After processing the normal and frictional force values, the coefficient of friction could be calculated. An example of the calculated values for the coefficient of friction is shown in Figure 5e (gray line). The oscillations on the coefficient of friction were attributed to the transient process caused by the reversal of the sliding direction at two ends of the reciprocating stroke. Thus, the maximum values of the coefficients of friction for every sliding cycle were considered as significant, and the crevasses in the data were ignored. The data was treated using the envelope function (EN) to exclude the effect of the crevasses [22]. However, another function such as the average function could be employed instead of the envelope function at this step depending on the experiment conditions and goal. The red line shows the resulting coefficient of friction in Figure 5e. To convert from the number of data points to the number of sliding cycles, the X-axis of this graph should be normalized based on the number of data points per cycle. The example given in Figure 5 corresponds to 50 data points/cycle.

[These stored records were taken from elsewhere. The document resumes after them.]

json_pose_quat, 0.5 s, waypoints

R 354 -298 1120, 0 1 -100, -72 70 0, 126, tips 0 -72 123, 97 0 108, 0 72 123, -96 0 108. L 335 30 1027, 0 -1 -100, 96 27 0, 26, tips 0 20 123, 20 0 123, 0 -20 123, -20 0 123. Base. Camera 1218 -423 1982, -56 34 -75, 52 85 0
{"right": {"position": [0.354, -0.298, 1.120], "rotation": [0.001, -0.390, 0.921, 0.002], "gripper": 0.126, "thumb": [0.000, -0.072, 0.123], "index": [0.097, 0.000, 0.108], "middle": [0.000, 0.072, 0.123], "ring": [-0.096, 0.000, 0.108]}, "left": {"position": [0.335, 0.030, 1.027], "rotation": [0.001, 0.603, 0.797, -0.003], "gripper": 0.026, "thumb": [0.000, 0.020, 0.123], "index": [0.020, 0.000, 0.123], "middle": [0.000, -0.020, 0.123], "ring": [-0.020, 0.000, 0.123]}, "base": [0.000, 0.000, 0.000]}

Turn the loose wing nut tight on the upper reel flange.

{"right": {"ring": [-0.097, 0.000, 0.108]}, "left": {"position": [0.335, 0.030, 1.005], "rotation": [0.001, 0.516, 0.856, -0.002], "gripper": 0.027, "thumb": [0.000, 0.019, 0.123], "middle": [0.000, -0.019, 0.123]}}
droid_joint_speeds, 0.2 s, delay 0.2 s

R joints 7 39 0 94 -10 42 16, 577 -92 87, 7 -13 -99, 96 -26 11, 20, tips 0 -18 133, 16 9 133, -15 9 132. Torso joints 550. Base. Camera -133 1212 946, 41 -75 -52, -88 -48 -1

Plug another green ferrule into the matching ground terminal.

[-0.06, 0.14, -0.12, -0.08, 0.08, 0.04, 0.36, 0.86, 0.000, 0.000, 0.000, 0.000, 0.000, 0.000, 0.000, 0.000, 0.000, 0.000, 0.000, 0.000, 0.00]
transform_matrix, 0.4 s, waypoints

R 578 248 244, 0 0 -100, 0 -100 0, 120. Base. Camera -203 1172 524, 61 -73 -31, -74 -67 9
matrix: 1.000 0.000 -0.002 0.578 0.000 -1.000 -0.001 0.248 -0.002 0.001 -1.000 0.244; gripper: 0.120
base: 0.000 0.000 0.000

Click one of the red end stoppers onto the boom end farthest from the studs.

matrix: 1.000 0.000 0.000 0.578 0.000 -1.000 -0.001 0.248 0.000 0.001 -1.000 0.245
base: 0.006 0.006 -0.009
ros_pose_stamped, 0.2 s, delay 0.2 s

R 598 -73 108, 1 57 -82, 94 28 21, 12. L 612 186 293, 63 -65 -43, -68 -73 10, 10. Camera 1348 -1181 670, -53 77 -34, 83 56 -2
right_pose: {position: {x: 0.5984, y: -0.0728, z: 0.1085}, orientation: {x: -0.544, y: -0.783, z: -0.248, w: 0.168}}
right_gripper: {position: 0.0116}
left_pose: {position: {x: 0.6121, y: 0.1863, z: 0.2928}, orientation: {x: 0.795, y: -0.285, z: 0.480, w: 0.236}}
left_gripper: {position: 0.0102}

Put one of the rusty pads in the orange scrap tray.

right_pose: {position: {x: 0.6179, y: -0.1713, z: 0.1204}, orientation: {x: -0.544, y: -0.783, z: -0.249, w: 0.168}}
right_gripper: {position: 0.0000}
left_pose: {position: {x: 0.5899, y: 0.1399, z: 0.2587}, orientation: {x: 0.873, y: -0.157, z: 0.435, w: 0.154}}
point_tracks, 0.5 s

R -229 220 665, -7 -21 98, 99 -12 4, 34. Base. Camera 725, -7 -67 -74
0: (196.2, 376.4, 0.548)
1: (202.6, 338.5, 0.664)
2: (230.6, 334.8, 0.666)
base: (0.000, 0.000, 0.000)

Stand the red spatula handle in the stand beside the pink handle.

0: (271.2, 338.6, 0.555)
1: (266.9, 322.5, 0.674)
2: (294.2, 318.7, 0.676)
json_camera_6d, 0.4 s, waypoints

2.5. Experiment Reliability and Limitations

Reliability of the experimental results was assured by using high-resolution components as well as statistical analysis of friction and wear data. Precision mechanical and electrical components with high resolution and repeatability were used to build the system. Furthermore, the uncertainty in the tribological data was minimized by statistically processing the data obtained from repeated experiments. For this purpose, the sliding tests were repeated at least three times using a new pin for each test on the fresh surface. The wear area was measured in at least three different locations along the wear track, and at least 100 line scans were averaged during each measurement to quantify the wear amount [23].

The lower working range of the instrument was limited not only by the resolution of the sensors, stages, and the microscope, but also by the degree of total wear. In other words, the wear track had to be deep enough to obtain a reliable data regarding the wear rate of the test specimens. This test condition was achieved by selecting the proper load range and number of cycles through preliminary tests.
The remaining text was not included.